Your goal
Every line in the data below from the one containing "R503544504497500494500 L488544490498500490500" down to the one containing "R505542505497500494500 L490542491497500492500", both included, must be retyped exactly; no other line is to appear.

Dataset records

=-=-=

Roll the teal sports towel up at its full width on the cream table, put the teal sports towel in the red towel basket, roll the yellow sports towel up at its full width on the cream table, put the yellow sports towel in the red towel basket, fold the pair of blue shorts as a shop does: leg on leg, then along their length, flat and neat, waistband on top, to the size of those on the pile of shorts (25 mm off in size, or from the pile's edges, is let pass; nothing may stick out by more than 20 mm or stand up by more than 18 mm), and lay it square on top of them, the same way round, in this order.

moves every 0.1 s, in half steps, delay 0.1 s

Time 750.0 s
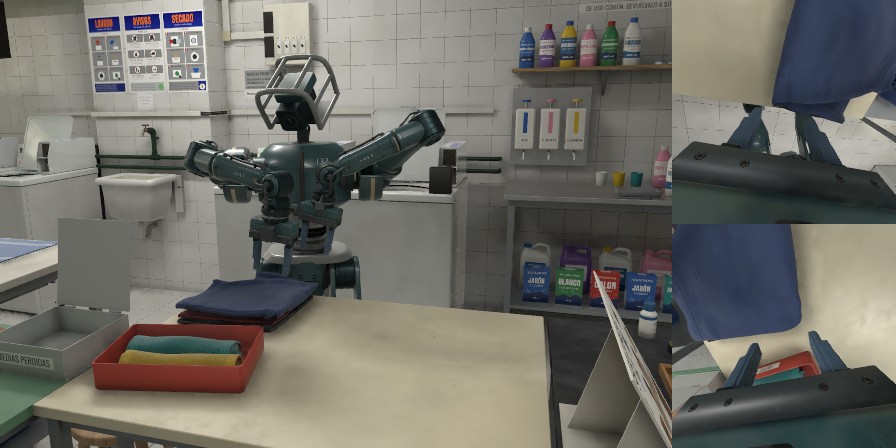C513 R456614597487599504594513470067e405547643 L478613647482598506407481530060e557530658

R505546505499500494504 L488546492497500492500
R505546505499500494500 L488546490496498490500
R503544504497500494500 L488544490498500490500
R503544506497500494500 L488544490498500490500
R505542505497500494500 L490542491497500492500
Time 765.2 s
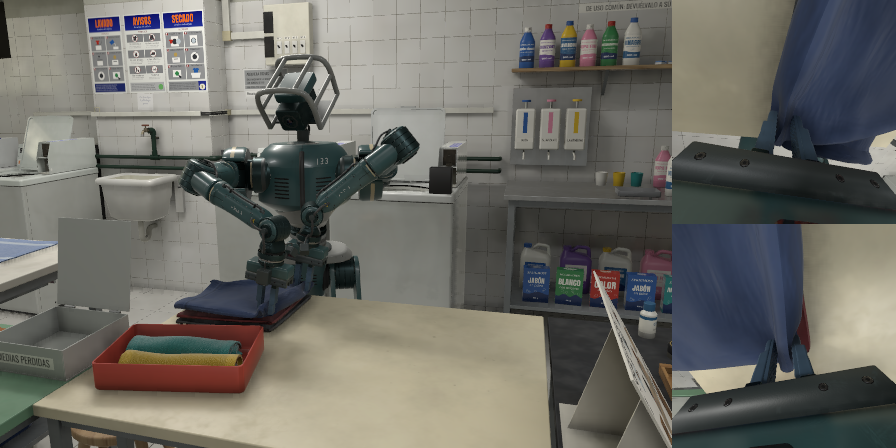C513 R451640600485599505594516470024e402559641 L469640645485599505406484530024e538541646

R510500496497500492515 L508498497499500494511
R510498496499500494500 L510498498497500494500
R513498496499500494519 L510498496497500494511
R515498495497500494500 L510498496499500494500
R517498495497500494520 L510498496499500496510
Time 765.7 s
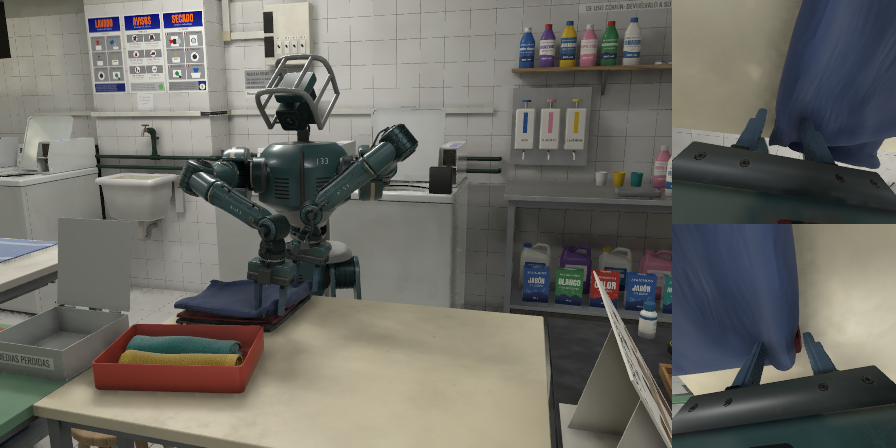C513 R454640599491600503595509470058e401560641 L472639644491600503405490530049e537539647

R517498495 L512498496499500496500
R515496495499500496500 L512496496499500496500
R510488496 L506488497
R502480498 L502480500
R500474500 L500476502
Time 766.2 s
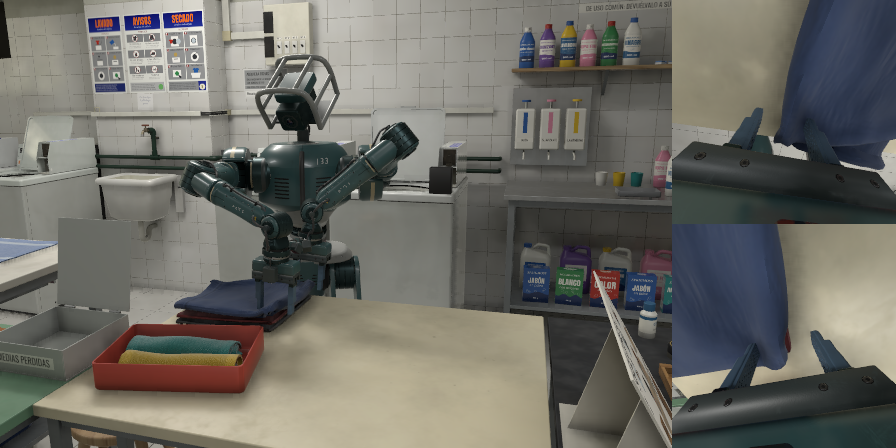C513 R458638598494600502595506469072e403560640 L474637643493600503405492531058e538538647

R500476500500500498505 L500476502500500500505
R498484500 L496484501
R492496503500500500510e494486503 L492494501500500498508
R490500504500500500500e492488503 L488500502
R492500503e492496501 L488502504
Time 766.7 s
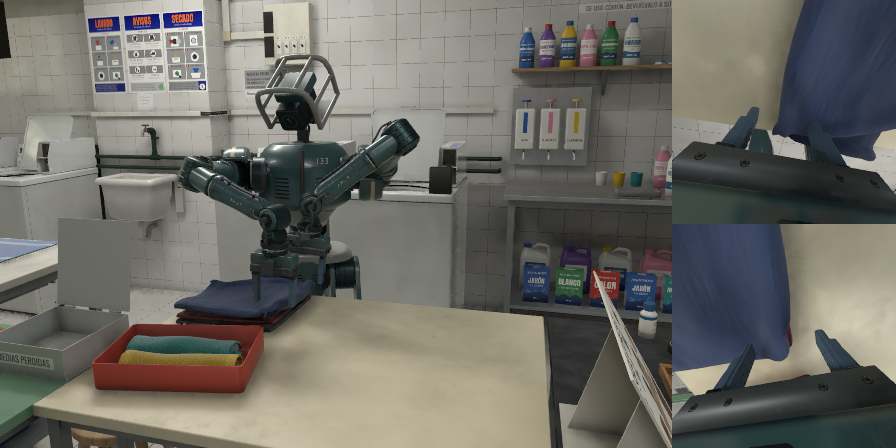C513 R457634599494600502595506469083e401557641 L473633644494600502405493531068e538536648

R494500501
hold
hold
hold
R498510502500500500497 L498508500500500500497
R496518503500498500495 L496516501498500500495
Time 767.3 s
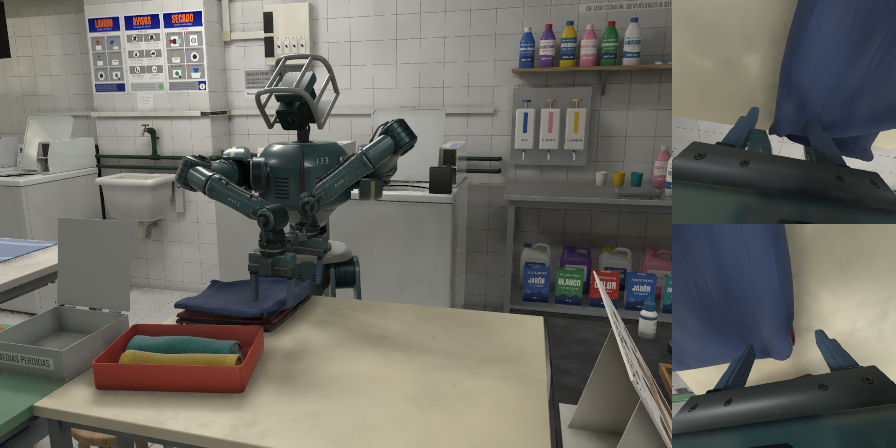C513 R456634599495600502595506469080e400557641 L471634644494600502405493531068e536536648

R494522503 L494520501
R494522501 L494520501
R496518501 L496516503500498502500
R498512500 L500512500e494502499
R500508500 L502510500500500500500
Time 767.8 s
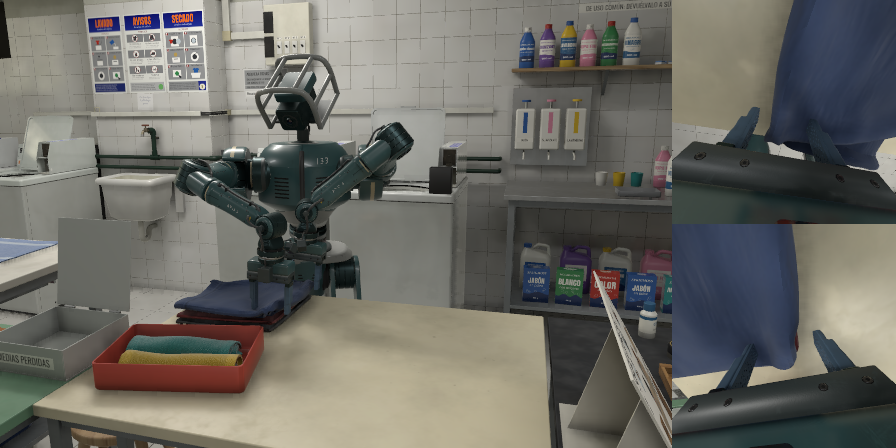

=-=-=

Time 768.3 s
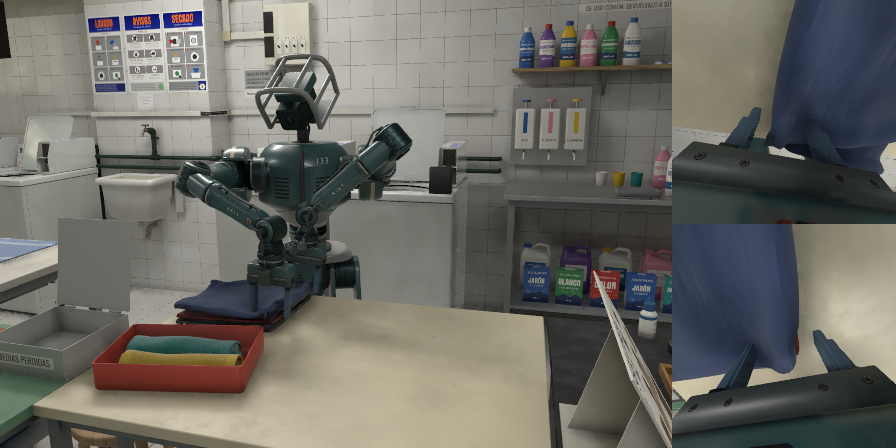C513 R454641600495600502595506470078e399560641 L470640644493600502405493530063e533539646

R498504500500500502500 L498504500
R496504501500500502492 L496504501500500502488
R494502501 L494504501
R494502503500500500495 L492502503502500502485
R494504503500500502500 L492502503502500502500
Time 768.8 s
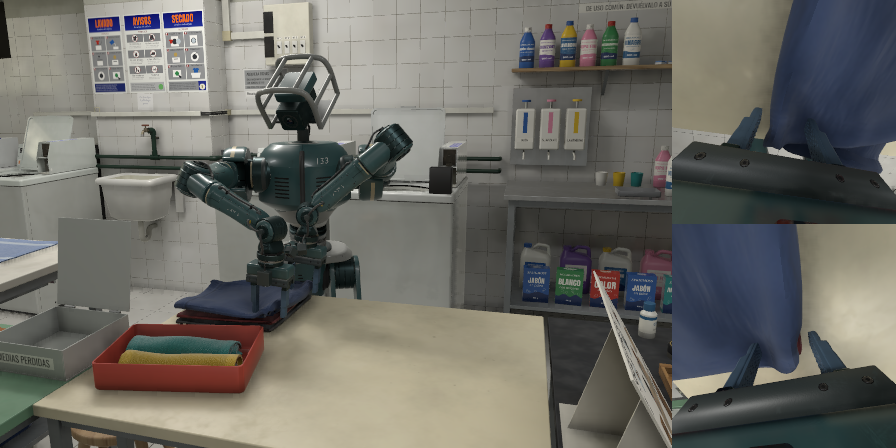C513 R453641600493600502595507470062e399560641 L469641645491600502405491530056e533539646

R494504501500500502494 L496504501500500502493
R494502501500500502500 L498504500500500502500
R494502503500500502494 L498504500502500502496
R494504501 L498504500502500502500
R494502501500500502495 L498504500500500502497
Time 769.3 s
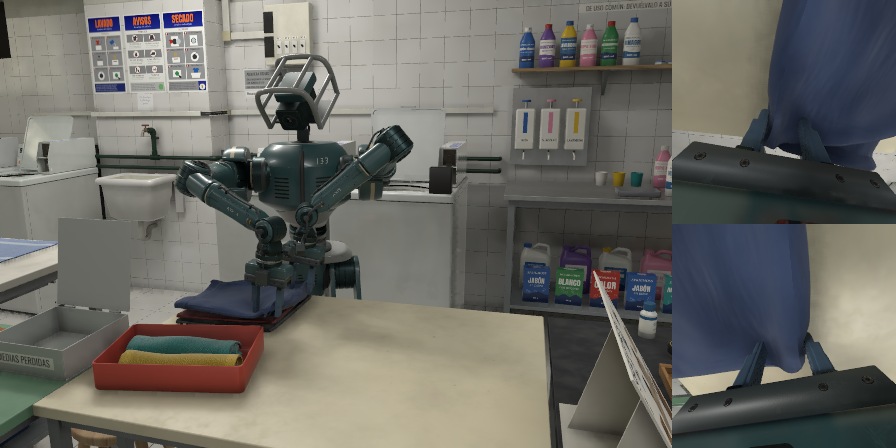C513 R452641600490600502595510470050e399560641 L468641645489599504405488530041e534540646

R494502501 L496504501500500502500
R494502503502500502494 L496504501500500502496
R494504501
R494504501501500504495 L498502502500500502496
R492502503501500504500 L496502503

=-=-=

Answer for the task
R503544504497500494500 L488544490498500490500
R503544506497500494500 L488544490498500490500
R505542505497500494500 L490542491497500492500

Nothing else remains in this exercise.